6. RNAs and Ribozymes in Bioengineering
Advances in the study of RNA structure and function in the past decade have not only increased knowledge of RNA biology, but also encouraged the engineering of RNAs as biotechnological tools. The characterization of cellular components involved in small RNAs regulatory pathways, for example, have led to the development of silencing RNA (siRNA) therapeutics for targeting specific cancer and disease related genes [
38]. The clustered regularly interspaced short palindromic repeats (CRISPR) bacterial-phage defense mechanism [
39] is another example of a biological system that was successfully developed into a technology that is now widely used for site-specific genome editing and in epigenetic studies.

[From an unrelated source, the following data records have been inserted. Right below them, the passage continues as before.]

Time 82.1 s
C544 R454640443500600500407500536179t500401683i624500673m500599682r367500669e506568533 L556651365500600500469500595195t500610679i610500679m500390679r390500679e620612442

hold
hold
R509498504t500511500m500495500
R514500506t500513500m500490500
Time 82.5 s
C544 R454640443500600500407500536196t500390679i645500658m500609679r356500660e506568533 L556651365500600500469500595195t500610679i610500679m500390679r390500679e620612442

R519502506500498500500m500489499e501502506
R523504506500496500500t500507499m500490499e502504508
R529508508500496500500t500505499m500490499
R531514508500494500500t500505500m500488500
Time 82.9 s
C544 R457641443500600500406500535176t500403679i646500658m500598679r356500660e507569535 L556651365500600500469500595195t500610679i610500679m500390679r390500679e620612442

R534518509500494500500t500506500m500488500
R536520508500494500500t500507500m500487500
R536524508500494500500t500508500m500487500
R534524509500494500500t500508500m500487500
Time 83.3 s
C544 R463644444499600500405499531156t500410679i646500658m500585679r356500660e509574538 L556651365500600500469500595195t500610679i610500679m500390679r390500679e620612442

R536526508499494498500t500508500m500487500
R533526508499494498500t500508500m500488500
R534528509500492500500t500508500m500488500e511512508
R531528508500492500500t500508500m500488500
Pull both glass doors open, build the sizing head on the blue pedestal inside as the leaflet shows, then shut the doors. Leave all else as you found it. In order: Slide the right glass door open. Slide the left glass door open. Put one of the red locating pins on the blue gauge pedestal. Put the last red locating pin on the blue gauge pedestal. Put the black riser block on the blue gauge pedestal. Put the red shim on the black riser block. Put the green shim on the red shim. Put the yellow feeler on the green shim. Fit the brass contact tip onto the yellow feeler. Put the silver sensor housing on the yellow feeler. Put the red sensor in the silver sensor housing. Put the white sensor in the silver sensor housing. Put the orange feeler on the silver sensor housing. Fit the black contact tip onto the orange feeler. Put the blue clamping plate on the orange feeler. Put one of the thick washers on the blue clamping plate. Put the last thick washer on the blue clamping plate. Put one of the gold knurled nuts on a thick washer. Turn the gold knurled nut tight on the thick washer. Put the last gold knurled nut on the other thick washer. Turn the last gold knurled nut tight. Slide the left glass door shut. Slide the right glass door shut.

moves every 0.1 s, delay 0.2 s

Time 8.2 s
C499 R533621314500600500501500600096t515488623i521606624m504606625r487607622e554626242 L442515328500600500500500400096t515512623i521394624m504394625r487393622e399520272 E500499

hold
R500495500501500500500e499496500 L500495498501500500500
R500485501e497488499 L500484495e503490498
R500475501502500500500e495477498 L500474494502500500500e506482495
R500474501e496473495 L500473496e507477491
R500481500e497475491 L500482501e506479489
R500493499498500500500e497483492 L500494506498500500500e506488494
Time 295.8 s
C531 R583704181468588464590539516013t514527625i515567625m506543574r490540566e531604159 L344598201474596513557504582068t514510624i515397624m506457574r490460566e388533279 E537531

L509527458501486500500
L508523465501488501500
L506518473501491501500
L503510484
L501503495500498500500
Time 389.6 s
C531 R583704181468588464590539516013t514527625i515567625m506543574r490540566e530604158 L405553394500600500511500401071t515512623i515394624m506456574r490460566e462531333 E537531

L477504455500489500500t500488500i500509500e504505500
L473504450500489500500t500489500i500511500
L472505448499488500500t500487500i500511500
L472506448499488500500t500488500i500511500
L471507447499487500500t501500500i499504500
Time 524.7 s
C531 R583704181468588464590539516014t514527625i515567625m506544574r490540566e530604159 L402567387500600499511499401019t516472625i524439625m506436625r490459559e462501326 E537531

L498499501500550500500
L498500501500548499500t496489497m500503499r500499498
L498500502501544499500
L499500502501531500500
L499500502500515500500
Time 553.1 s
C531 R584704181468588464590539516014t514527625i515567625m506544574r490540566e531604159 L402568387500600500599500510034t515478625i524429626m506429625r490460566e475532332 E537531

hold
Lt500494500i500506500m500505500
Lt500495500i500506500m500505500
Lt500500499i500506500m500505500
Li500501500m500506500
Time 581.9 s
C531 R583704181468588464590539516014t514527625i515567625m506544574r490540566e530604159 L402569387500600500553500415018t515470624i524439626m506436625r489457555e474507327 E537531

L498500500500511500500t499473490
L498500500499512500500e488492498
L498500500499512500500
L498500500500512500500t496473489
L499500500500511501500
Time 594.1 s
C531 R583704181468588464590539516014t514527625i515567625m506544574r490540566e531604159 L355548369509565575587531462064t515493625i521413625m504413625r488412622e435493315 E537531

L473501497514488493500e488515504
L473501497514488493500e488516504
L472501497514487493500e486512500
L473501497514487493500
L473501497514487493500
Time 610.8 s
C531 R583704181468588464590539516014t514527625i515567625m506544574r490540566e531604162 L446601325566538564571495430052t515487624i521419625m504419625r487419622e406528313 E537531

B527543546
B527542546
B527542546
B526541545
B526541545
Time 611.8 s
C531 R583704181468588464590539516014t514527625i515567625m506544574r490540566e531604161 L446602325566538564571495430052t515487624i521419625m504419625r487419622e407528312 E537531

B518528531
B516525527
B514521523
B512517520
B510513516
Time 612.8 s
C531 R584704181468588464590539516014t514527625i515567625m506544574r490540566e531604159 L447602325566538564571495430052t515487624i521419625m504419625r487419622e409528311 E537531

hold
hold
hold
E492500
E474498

Riboswitches and ribozymes have also been expanded into synthetic biology and engineered to perform complex functions in cells that have also been explored as possible players in the development of RNA therapeutics. The Breaker group, for example, engineered an allosteric ribozyme by fusing an ATP-binding RNA motif (aptamer) with the self-cleaving hammerhead ribozyme. Binding of either adenosine or ATP drastically reduces the ribozyme activity, demonstrating how RNAs can be subjected to allosteric regulation using an exogenous small molecule. Using a similar RNA fusion approach, the Breaker lab, along with other research groups, have since engineered synthetic RNAs using the aptamer region as a genetic switch to control the expression of specific proteins [
40]. These RNAs, known as the “aptazymes”, undergo a ligand induced structural rearrangement that folds the ribozyme into an active conformation. Activation of the ribozyme results in a self-cleavage reaction in
cis, which leads to the degradation of the mRNA and silences the expression of the downstream genes.
In vitro evolution of ribozymes with pre-existing functions, as in the studies of the
glmSAAA ribozyme described above [
37], offers an alternative approach for the discovery of RNAs with unique functions. By retaining a stable RNA structural scaffold, we have demonstrated that it is possible to convert the
glmS ribozyme with strict dependence on GlcN6P to a metalloribozyme requiring only divalent metal ions for catalysis. Further ribozyme engineering by in vitro selection or mutational studies based on known RNA structures can therefore be a fruitful approach to rationally design and engineer new ribozymes with novel biological activities.